Interpreting Susan Sontag’s Essays: Radical Contemplative offers its readers a scholarly examination of her essays within the context of philosophy and aesthetic theory. This study sets up a dialogue between her works and their philosophical counterparts in France and Germany, including the works of Hannah Arendt, Jacques Derrida, Roland Barthes, and Walter Benjamin. Artists and concepts discussed in relation to Sontag’s essays include the works of Andy Warhol, Pop Art, French New Wave Cinema, the music of John Cage, and the cinematic art of Robert Bresson, Leni Riefenstahl, Ingmar Bergman, and Jean-Luc Godard. Her aesthetic formalism is compared with Harold Bloom, and this is the first volume to examine her late works and their position within the American events of 9/11/01 and the War on Terror(ism).

Susan Sontag s On Photography

Susan Sontag s On Photography
Author: Nico Epstein
Publsiher: CRC Press
Total Pages: 118
Release: 2018-02-21
Genre: History
ISBN: 9780429939884

Download Susan Sontag s On Photography Book in PDF, Epub and Kindle

Susan Sontag’s 1997 text, On Photography, brought photographic theory into the university classroom with its staunch defence of the medium as art and inspired a new wave of Marxist Criticism in the field.

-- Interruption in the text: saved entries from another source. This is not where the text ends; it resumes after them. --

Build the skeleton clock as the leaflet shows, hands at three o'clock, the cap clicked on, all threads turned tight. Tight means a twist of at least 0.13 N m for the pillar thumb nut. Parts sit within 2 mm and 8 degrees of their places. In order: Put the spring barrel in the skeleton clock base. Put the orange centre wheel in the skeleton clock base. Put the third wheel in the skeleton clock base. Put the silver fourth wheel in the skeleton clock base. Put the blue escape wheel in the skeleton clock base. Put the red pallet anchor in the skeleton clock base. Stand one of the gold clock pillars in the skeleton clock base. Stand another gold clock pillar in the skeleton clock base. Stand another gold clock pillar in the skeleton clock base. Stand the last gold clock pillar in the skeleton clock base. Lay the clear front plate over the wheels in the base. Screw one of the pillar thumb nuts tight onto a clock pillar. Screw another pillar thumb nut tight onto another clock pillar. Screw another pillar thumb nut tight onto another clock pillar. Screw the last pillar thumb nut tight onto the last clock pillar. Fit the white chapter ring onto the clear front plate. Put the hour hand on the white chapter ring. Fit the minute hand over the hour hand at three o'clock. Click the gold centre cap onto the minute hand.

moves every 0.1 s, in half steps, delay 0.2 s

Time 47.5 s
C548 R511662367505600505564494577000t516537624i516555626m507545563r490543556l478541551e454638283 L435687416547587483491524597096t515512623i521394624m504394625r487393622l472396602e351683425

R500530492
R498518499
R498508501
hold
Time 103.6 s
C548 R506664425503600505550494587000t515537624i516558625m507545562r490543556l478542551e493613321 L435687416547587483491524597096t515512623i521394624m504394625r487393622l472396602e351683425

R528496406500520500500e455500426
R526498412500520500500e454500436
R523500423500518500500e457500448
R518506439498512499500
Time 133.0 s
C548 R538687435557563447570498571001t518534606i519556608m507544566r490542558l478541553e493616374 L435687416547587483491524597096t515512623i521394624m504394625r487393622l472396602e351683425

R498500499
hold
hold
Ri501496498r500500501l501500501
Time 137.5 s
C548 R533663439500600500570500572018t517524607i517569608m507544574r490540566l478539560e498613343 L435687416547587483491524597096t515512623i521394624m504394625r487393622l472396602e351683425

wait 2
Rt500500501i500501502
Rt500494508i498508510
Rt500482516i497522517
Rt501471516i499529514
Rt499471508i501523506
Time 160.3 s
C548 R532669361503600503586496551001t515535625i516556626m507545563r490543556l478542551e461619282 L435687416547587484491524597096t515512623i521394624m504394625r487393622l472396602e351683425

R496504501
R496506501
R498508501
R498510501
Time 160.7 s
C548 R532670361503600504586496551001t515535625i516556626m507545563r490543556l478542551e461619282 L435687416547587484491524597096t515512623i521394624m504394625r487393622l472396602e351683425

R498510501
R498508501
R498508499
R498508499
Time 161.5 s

Sontag explains the way in which we are addicted to images and depend on them for knowledge of our surroundings and the problems and challenges this causes. Already an established academic figure, Sontag brought Walter Benjamin’s theories in into the academic mainstream. The book retains its relevance in the everyday world because of the applicability of its ideas to the world of digital photography.